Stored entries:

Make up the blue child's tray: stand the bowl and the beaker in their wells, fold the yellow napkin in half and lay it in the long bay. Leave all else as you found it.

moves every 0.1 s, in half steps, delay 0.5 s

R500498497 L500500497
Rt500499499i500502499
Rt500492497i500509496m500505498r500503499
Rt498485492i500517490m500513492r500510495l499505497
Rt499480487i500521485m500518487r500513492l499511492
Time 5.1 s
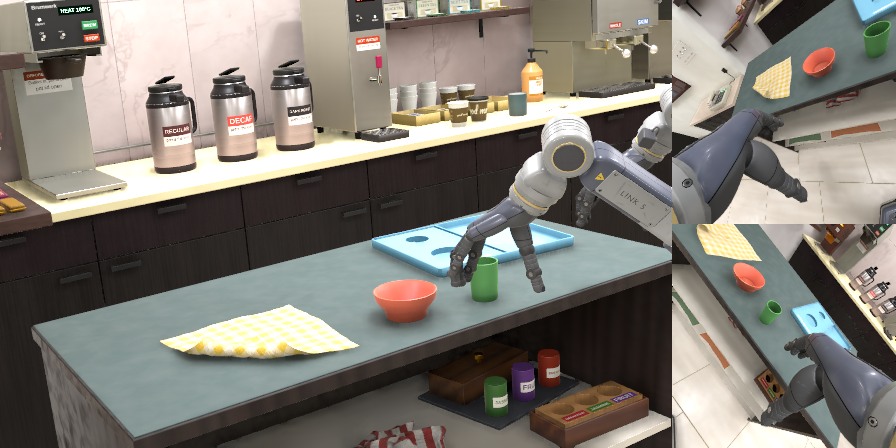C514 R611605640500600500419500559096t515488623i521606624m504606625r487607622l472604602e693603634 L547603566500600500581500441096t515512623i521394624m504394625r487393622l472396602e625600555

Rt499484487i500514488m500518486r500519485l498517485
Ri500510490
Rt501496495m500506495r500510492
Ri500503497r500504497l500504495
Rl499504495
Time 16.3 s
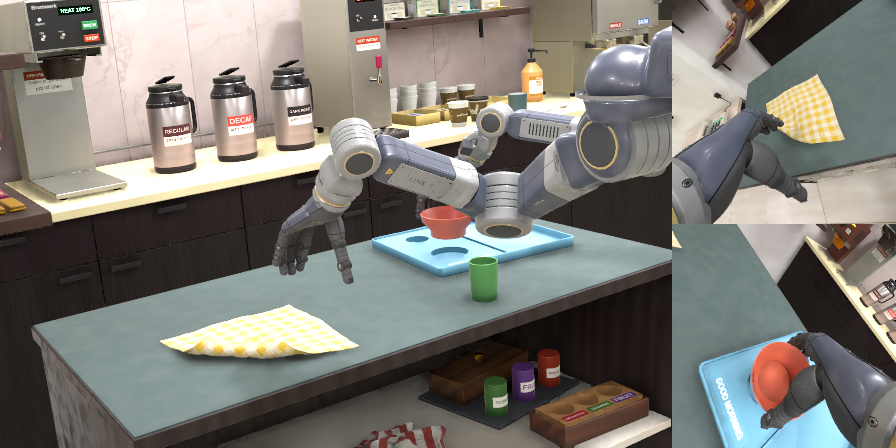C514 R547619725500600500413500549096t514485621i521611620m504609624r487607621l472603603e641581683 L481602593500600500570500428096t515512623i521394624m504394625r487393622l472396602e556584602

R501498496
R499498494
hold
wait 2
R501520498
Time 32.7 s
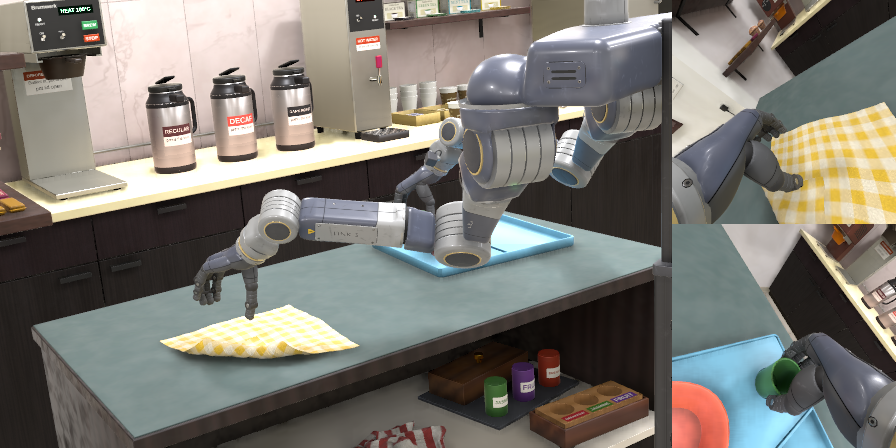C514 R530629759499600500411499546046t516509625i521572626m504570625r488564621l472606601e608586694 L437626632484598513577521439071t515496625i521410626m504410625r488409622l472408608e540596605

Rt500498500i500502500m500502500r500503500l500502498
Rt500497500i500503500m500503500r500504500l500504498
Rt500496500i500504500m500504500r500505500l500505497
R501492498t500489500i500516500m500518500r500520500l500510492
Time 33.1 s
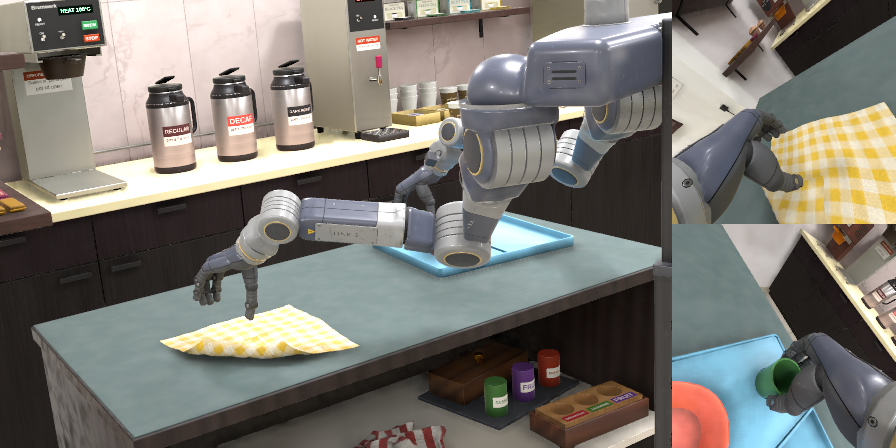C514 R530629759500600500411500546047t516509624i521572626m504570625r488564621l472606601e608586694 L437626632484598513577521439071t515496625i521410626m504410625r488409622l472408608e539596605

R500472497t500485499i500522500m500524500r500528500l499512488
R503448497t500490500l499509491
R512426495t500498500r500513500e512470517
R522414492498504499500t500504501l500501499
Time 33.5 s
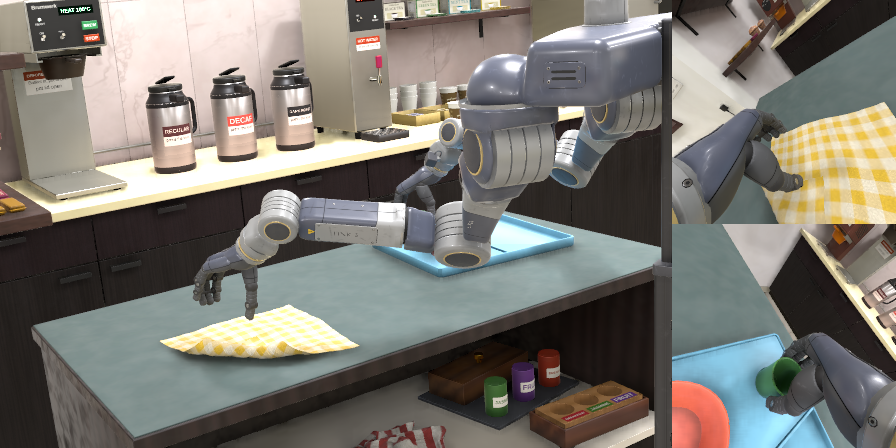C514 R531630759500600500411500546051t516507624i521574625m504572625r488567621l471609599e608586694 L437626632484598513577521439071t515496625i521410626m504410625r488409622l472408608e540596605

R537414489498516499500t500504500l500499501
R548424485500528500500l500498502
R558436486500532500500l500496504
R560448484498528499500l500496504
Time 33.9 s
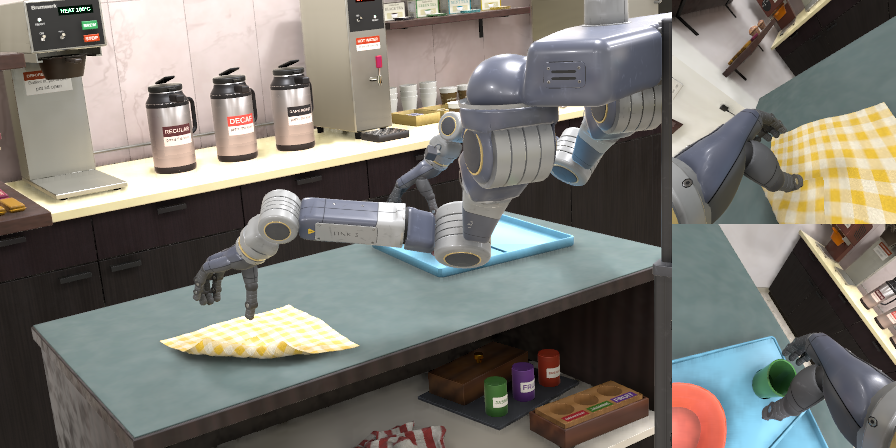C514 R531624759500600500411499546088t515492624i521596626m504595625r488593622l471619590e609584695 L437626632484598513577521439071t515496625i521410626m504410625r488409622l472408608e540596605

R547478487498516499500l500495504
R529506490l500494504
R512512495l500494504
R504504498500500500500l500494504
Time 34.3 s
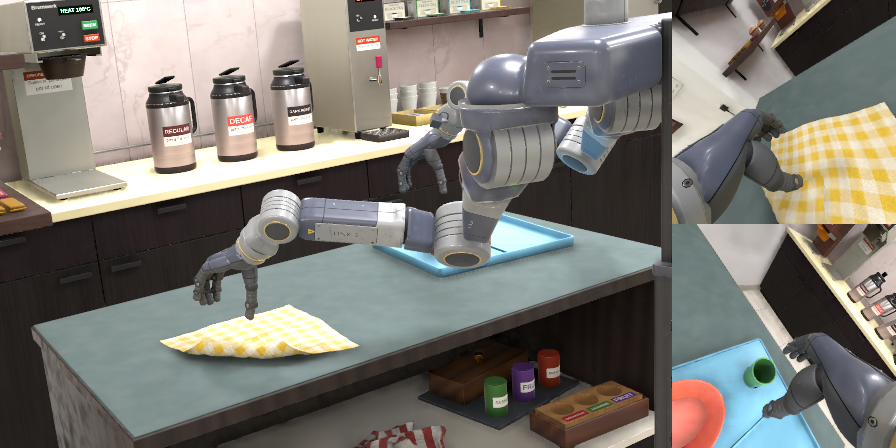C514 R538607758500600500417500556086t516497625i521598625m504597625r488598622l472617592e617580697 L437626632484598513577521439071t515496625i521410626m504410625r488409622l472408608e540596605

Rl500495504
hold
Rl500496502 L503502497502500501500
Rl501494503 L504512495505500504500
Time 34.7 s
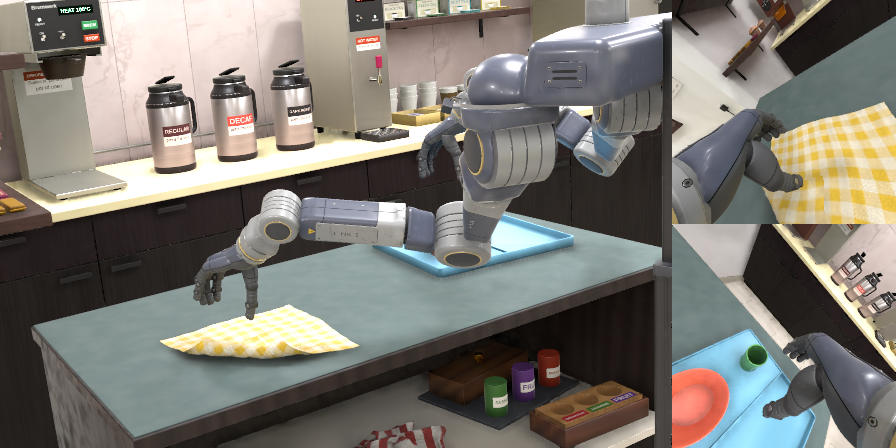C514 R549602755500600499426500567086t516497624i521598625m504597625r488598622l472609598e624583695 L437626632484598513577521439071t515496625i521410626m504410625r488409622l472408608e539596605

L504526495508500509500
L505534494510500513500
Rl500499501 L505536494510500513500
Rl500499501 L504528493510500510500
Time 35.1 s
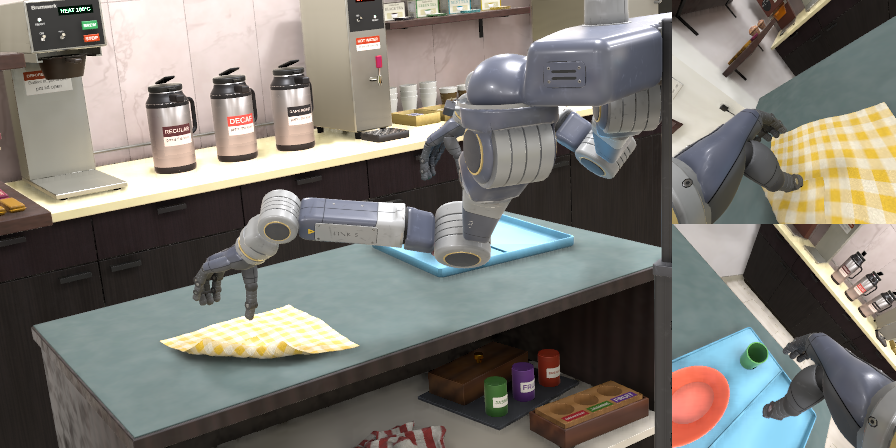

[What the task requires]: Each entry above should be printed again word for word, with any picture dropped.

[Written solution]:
Make up the blue child's tray: stand the bowl and the beaker in their wells, fold the yellow napkin in half and lay it in the long bay. Leave all else as you found it.

moves every 0.1 s, in half steps, delay 0.5 s

R500498497 L500500497
Rt500499499i500502499
Rt500492497i500509496m500505498r500503499
Rt498485492i500517490m500513492r500510495l499505497
Rt499480487i500521485m500518487r500513492l499511492
Time 5.1 s
C514 R611605640500600500419500559096t515488623i521606624m504606625r487607622l472604602e693603634 L547603566500600500581500441096t515512623i521394624m504394625r487393622l472396602e625600555

Rt499484487i500514488m500518486r500519485l498517485
Ri500510490
Rt501496495m500506495r500510492
Ri500503497r500504497l500504495
Rl499504495
Time 16.3 s
C514 R547619725500600500413500549096t514485621i521611620m504609624r487607621l472603603e641581683 L481602593500600500570500428096t515512623i521394624m504394625r487393622l472396602e556584602

R501498496
R499498494
hold
wait 2
R501520498
Time 32.7 s
C514 R530629759499600500411499546046t516509625i521572626m504570625r488564621l472606601e608586694 L437626632484598513577521439071t515496625i521410626m504410625r488409622l472408608e540596605

Rt500498500i500502500m500502500r500503500l500502498
Rt500497500i500503500m500503500r500504500l500504498
Rt500496500i500504500m500504500r500505500l500505497
R501492498t500489500i500516500m500518500r500520500l500510492
Time 33.1 s
C514 R530629759500600500411500546047t516509624i521572626m504570625r488564621l472606601e608586694 L437626632484598513577521439071t515496625i521410626m504410625r488409622l472408608e539596605

R500472497t500485499i500522500m500524500r500528500l499512488
R503448497t500490500l499509491
R512426495t500498500r500513500e512470517
R522414492498504499500t500504501l500501499
Time 33.5 s
C514 R531630759500600500411500546051t516507624i521574625m504572625r488567621l471609599e608586694 L437626632484598513577521439071t515496625i521410626m504410625r488409622l472408608e540596605

R537414489498516499500t500504500l500499501
R548424485500528500500l500498502
R558436486500532500500l500496504
R560448484498528499500l500496504
Time 33.9 s
C514 R531624759500600500411499546088t515492624i521596626m504595625r488593622l471619590e609584695 L437626632484598513577521439071t515496625i521410626m504410625r488409622l472408608e540596605

R547478487498516499500l500495504
R529506490l500494504
R512512495l500494504
R504504498500500500500l500494504
Time 34.3 s
C514 R538607758500600500417500556086t516497625i521598625m504597625r488598622l472617592e617580697 L437626632484598513577521439071t515496625i521410626m504410625r488409622l472408608e540596605

Rl500495504
hold
Rl500496502 L503502497502500501500
Rl501494503 L504512495505500504500
Time 34.7 s
C514 R549602755500600499426500567086t516497624i521598625m504597625r488598622l472609598e624583695 L437626632484598513577521439071t515496625i521410626m504410625r488409622l472408608e539596605

L504526495508500509500
L505534494510500513500
Rl500499501 L505536494510500513500
Rl500499501 L504528493510500510500
Time 35.1 s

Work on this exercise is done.